6. Multi-Agent Trading Simulation Challenging
10 agents trading a simple asset in a simulated market. Each agent learns pricing and timing strategies through self-play against the others. Emergent behaviors: market making, momentum trading, mean reversion. Watch mini "market crashes" and recoveries develop organically.
  • Single asset with intrinsic random walk value (baseline price)
  • 10 agents, each starts with $1000 cash + 10 shares
  • Each round: agents can submit bids/asks or hold
  • Simple order matching: highest bid meets lowest ask if they cross
  • Agents see: current price, recent price history (10 steps), their own inventory
  • Goal: maximize total wealth (cash + shares * price) at end
  • Each agent uses reinforcement learning (PPO or DQN)
  • State: price history, inventory, recent volatility
  • Actions: submit bid at price X, submit ask at price Y, hold
  • Reward: change in total wealth each round
  • Diversity: initialize agents with slightly different risk parameters
  • Train for 10,000+ rounds, save checkpoints
  • Market makers: Agents that profit by providing liquidity (bid-ask spread)
  • Momentum traders: Agents that buy when price rises, sell when it falls
  • Mean reversion: Agents that buy dips, sell peaks
  • Herding: All agents moving same direction, causing crashes/bubbles
  • Adaptation: When momentum works, others copy it; when it fails, they switch
  • Price chart with intrinsic value overlay (to see deviations)
  • Order book depth visualization (bids vs asks)
  • Agent inventory and wealth over time
  • Strategy classifier: attempt to label each agent's learned strategy
  • Volatility and volume metrics
  • Playback controls to rewatch interesting episodes
Python + Stable-Baselines3 (RL) FastAPI backend React + D3.js frontend Redis for state ~1500 lines Multi-day training
Why it's interesting: Financial markets are the ultimate self-play environment - traders learning from and adapting to each other. This captures that dynamic. You'll see agents discover strategies humans use (market making, momentum, mean reversion) without being told about them. The crashes and bubbles that emerge from pure self-interested learning are eerie and beautiful. It's an ecosystem.

My Take

The simple experiments (1-3) all share something beautiful: you can build them in an afternoon and immediately see self-play working. The visualization is half the point - watching strategies evolve in real-time is satisfying in a way that looking at loss curves isn't.

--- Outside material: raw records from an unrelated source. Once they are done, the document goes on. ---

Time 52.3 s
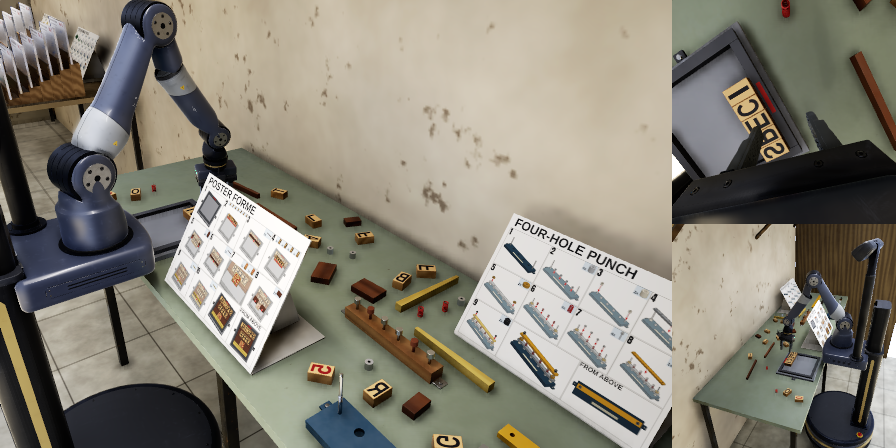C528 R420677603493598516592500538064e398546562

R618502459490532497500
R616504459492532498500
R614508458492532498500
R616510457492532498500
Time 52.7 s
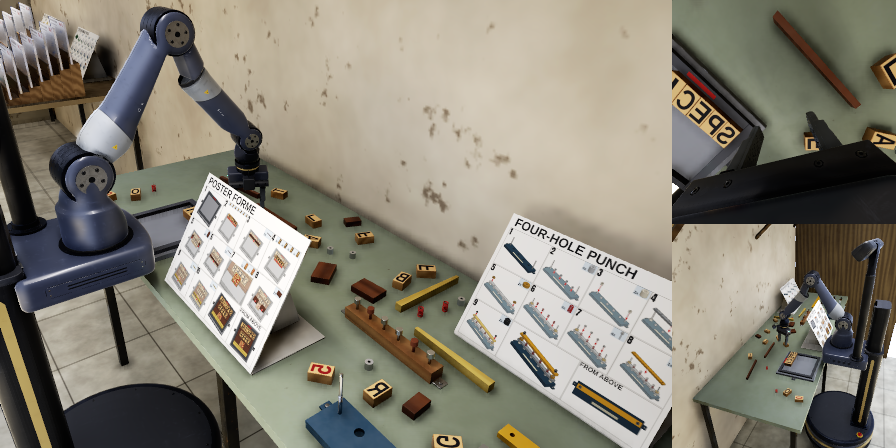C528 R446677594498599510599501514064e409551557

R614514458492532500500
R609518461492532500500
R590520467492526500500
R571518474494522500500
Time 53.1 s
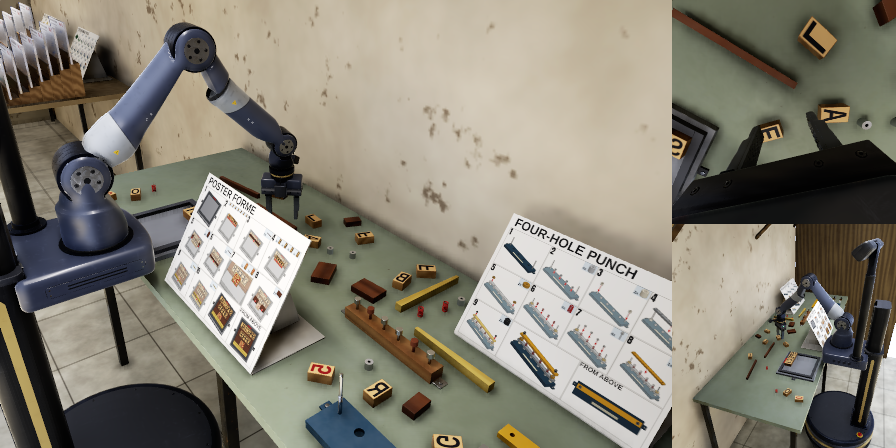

The challenging experiments (4-6) require real infrastructure but push toward the kind of emergence you see in the research papers. LLM debates show self-play in language space. Neural net Territory is a mini-AlphaZero. The trading simulation is an ecosystem where strategies co-evolve.

I'm partial to #3 (Grid World) and #5 (Territory) - they're spatial, visual, and the strategies that emerge are legible. You can see the predator learning to corner, the neural net learning to control territory. That legibility matters for understanding.

But #6 (Trading) is probably the most intellectually rich. Markets are complex, multi-agent, non-zero-sum (sometimes), and humans have been thinking about optimal trading for centuries. Watching agents rediscover or invent strategies would be genuinely fascinating.

If I had to pick one to build: Start with #3 (Grid World Predator-Prey). It's achievable in one session, has beautiful visualization, and clearly demonstrates the arms race dynamic. Once that's working, consider #5 (Territory with neural nets) as the natural next step - same spatial intuition, but with real learning.